Erdogan’s candid remarks about interest rates and the appointment of Naci Ağbal to a cabinet position in charge of the economy may ease concerns.

Unfortunately, although the political mistakes are offset, the chaos in the Republican Party prevents fresh money from entering the system in the short term.

As a technical analysis, we obtained the support and resistance levels from InvestAZ:

The dollar indicator, which revived last week, started the new week with optimism. While the US dollar index continues to rise to 93.0 today, developing country currencies are experiencing a limited decline against the dollar.

At the last hour of the first trading day of the week, the greatest loss of the currencies of developing countries is experienced in lira and Mexican pesos. The lira and the peso lost more than 1%, while the Polish zloty and the South African rand follow the ranking, with less than 1%.

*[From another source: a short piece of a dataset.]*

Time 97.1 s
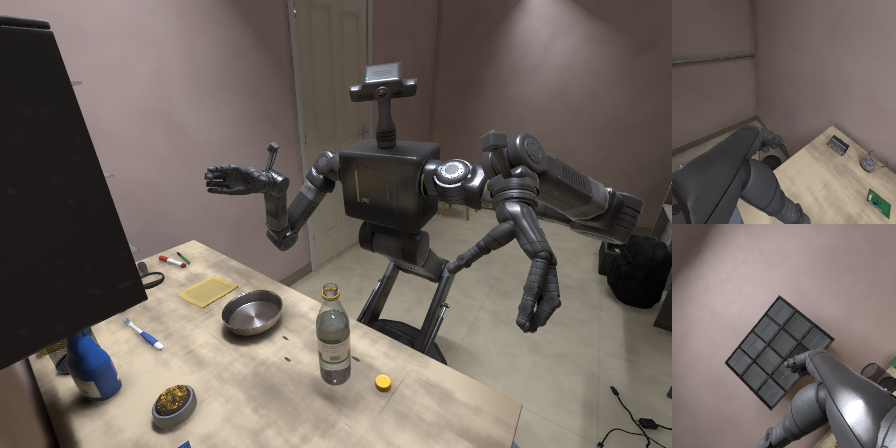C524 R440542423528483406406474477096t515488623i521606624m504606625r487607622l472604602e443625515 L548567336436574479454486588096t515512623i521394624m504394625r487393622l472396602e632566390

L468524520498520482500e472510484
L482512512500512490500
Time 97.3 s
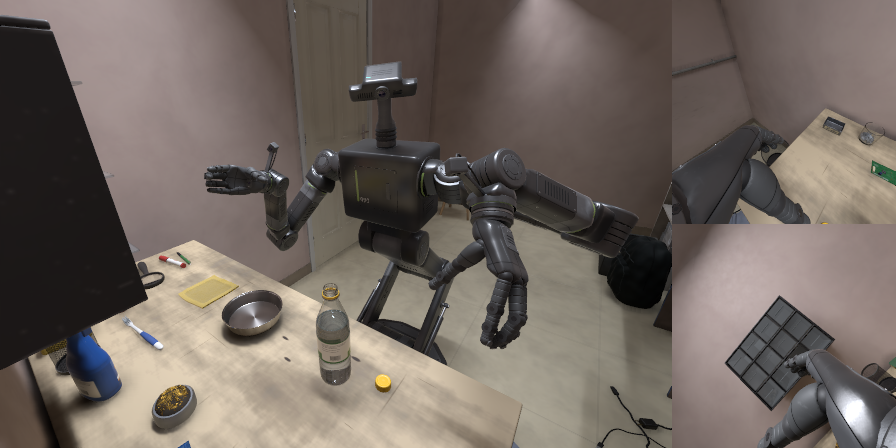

The uncertainties about monetary policy have a big impact on the fall of the Turkish lira after the loss of 10% last week. Statements by CBRT Governor Kavcıoğlu that there will be no immediate rate cut in April raised expectations of a rate cut in the following months. On the other hand, financially, credit expansion and the KanalIstanbul project are believed to prevent savings.

The movement of the dollar in global markets was slightly positive today, while the TL continued to depreciate due to national developments, so the exchange rate rose above 8.20. Therefore, it erased its post-November losses. The Turkish lira fell more than 1% against the yen and the yen, while the Turkish lira fell more against the New Zealand dollar in emerging market currencies today.